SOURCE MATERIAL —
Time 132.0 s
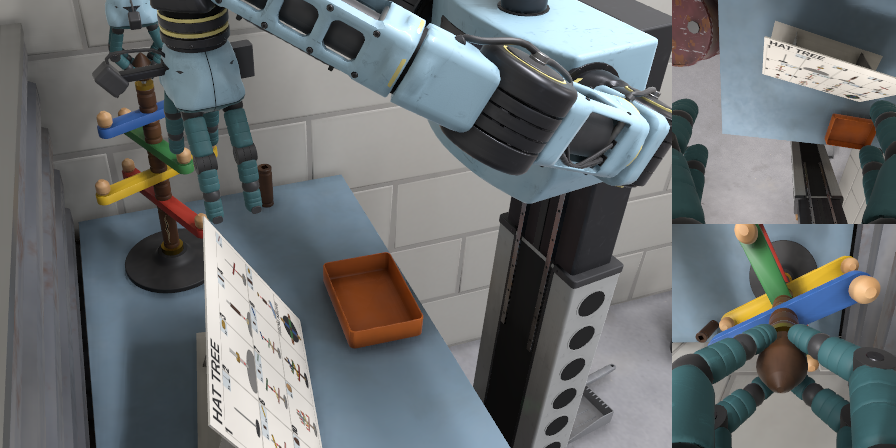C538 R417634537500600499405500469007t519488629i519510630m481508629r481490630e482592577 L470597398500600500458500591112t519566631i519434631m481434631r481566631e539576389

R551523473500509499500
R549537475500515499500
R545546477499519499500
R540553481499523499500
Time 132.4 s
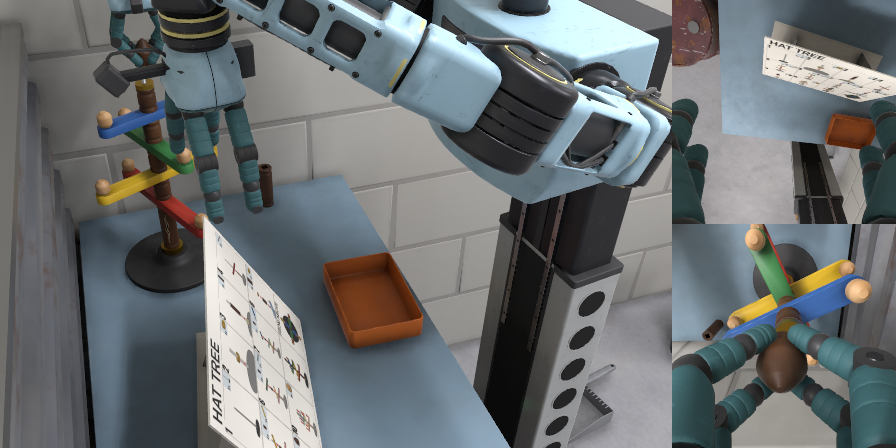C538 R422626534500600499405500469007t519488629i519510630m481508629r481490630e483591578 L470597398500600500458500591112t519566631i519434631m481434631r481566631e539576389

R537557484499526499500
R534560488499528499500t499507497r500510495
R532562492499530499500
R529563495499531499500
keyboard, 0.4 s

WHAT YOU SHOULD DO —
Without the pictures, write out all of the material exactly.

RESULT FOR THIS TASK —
Time 132.0 s
C538 R417634537500600499405500469007t519488629i519510630m481508629r481490630e482592577 L470597398500600500458500591112t519566631i519434631m481434631r481566631e539576389

R551523473500509499500
R549537475500515499500
R545546477499519499500
R540553481499523499500
Time 132.4 s
C538 R422626534500600499405500469007t519488629i519510630m481508629r481490630e483591578 L470597398500600500458500591112t519566631i519434631m481434631r481566631e539576389

R537557484499526499500
R534560488499528499500t499507497r500510495
R532562492499530499500
R529563495499531499500
keyboard, 0.4 s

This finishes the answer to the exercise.